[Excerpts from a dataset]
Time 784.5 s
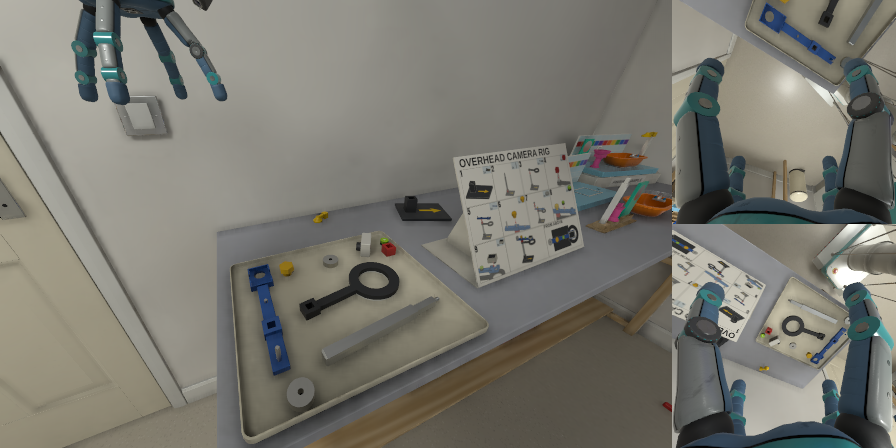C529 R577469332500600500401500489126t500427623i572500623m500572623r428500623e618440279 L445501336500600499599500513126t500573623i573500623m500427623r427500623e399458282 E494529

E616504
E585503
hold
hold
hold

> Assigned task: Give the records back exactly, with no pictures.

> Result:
Time 784.5 s
C529 R577469332500600500401500489126t500427623i572500623m500572623r428500623e618440279 L445501336500600499599500513126t500573623i573500623m500427623r427500623e399458282 E494529

E616504
E585503
hold
hold
hold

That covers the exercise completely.